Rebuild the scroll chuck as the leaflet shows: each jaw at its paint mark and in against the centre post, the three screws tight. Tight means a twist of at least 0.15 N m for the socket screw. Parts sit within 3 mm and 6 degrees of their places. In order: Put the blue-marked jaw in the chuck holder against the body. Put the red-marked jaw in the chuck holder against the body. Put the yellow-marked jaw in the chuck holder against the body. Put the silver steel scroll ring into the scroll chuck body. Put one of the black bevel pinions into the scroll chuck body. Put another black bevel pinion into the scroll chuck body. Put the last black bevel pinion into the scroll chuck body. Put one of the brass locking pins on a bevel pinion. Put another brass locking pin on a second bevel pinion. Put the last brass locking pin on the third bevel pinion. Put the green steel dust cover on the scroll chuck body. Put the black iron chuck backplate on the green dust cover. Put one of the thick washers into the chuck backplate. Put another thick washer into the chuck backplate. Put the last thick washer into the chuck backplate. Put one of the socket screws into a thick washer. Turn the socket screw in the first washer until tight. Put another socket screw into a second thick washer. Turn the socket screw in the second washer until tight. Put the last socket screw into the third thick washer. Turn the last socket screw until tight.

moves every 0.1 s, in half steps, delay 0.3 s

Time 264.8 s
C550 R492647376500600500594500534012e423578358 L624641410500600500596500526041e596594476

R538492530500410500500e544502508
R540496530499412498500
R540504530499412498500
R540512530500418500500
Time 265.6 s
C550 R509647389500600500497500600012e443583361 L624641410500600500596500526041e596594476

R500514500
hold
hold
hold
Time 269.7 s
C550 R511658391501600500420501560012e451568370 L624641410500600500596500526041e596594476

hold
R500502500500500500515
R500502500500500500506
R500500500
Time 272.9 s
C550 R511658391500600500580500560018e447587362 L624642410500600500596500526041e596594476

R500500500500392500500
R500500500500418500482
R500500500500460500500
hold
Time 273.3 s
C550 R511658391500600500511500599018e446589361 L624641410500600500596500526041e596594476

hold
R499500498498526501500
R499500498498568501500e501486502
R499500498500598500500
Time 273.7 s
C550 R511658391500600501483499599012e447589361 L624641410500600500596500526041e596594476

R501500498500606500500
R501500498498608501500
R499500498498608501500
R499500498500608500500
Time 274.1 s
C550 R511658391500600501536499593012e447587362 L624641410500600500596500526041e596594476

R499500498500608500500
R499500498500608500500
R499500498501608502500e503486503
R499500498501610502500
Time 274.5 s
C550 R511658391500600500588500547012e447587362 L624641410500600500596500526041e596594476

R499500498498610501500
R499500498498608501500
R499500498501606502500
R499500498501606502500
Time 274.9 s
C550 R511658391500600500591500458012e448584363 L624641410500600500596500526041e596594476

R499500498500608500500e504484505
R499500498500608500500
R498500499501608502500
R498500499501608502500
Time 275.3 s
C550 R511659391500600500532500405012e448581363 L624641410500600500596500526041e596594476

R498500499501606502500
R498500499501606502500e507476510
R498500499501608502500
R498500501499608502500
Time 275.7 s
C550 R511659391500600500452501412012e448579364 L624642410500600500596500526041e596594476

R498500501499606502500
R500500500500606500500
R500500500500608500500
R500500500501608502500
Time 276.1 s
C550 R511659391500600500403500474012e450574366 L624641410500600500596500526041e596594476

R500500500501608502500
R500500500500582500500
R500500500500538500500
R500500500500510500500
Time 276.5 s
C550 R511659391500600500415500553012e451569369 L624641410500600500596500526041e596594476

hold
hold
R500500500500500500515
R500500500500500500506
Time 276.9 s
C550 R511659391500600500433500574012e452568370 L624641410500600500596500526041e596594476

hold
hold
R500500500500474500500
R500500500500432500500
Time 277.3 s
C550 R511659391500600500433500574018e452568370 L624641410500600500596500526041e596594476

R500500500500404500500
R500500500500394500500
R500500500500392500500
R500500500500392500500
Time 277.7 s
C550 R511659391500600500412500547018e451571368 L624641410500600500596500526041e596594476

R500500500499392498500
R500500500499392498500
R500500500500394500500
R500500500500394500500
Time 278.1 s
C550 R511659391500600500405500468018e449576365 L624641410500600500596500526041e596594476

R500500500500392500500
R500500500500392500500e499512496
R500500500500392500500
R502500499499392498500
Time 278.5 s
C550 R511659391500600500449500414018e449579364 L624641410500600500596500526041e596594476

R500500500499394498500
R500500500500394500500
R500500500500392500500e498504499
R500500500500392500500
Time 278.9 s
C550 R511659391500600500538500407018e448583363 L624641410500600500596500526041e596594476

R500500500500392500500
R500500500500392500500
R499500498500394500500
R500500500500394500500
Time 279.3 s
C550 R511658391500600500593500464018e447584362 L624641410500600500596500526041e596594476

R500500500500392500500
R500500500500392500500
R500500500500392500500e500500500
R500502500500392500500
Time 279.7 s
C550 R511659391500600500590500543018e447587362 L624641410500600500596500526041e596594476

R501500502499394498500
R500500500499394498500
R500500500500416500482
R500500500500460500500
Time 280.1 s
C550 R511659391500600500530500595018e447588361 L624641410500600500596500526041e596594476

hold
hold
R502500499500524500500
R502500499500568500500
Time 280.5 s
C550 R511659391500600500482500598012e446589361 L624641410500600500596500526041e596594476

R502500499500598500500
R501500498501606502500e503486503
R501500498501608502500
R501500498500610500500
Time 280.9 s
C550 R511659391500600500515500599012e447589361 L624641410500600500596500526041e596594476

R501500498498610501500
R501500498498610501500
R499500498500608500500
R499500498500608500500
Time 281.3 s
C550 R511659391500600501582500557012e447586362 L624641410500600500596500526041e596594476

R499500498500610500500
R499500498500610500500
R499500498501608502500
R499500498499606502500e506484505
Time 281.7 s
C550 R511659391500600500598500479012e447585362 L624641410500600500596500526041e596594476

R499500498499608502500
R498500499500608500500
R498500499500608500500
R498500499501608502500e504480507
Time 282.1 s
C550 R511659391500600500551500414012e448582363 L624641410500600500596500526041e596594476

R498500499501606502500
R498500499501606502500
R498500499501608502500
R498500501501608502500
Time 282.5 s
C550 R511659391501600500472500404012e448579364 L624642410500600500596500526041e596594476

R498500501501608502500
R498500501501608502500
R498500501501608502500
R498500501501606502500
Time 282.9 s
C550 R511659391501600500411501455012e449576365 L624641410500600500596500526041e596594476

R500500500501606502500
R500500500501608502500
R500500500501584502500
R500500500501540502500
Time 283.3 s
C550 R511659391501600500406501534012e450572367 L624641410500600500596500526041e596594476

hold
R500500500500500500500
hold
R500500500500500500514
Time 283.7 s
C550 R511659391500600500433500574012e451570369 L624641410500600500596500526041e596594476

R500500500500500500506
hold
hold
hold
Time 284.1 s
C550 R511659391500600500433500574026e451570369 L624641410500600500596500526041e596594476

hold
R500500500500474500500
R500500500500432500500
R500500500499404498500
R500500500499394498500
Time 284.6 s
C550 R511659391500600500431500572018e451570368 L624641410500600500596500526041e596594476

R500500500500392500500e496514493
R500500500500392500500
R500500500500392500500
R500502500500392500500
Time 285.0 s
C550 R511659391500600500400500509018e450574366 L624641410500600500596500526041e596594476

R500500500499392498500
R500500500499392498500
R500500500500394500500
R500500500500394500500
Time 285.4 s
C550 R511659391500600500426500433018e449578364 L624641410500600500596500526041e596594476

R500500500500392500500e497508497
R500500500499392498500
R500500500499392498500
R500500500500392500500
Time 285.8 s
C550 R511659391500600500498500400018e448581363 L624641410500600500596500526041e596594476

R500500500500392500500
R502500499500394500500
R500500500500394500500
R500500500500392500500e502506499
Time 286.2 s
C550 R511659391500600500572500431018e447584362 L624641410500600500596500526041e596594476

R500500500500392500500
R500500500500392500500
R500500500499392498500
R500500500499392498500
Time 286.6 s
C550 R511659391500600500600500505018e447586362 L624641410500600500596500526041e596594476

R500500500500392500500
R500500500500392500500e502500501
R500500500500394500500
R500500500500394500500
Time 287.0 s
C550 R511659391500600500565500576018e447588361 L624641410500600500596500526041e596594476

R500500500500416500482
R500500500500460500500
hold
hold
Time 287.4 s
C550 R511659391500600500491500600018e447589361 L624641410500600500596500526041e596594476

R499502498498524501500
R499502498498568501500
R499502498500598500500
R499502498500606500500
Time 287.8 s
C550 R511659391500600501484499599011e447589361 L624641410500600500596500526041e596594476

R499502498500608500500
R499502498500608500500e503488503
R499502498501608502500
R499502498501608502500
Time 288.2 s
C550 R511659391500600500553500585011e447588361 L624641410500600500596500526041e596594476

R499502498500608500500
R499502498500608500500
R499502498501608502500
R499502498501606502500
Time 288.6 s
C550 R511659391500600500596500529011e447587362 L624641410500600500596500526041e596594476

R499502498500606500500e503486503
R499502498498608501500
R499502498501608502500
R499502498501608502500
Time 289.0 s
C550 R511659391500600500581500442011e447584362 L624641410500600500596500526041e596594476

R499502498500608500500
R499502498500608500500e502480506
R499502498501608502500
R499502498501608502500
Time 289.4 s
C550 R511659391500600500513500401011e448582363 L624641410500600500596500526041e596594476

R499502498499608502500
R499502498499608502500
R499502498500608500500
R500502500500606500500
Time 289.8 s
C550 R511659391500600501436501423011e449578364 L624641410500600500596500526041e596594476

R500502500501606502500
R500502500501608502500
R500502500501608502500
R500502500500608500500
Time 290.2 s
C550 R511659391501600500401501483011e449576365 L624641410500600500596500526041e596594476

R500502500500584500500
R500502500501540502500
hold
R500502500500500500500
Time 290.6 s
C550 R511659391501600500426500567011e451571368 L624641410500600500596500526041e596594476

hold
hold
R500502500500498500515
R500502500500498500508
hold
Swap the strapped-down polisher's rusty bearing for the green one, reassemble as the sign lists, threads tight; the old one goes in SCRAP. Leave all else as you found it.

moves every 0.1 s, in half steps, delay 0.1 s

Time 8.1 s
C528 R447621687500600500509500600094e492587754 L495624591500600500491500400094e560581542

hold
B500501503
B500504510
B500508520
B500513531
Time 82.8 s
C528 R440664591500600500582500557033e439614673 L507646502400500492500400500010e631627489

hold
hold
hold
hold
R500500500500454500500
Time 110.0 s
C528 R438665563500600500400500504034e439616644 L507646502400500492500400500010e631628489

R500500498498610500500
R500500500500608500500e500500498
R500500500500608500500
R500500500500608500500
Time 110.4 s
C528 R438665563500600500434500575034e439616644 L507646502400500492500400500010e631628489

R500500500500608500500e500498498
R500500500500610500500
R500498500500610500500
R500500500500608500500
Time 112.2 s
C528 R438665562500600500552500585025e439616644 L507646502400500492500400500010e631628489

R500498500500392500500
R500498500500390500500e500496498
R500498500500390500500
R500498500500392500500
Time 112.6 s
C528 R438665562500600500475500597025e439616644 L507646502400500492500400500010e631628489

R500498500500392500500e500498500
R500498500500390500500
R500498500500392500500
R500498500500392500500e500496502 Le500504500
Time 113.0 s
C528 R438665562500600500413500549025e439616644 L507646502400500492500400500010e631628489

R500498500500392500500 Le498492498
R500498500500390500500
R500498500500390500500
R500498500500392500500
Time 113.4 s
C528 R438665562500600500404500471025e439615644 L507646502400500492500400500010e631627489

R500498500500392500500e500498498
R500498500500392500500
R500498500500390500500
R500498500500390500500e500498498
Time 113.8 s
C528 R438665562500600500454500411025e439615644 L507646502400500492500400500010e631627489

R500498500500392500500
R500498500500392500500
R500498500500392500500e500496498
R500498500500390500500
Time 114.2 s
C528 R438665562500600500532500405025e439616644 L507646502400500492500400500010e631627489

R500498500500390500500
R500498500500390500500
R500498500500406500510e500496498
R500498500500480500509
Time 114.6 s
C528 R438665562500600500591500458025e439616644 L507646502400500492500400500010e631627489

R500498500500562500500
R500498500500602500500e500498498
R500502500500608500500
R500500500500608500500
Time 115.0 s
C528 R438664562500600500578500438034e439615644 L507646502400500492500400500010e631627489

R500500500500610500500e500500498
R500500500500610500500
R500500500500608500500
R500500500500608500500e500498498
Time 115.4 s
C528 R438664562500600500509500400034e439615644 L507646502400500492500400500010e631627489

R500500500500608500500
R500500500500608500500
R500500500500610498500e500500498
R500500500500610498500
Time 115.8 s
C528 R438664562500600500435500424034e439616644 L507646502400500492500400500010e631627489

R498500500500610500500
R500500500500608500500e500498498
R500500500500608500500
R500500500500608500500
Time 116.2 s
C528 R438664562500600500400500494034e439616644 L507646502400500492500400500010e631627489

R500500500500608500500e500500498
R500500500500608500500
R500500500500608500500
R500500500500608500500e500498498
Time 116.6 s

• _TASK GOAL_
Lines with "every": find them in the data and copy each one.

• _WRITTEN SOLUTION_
moves every 0.1 s, in half steps, delay 0.3 s
moves every 0.1 s, in half steps, delay 0.1 s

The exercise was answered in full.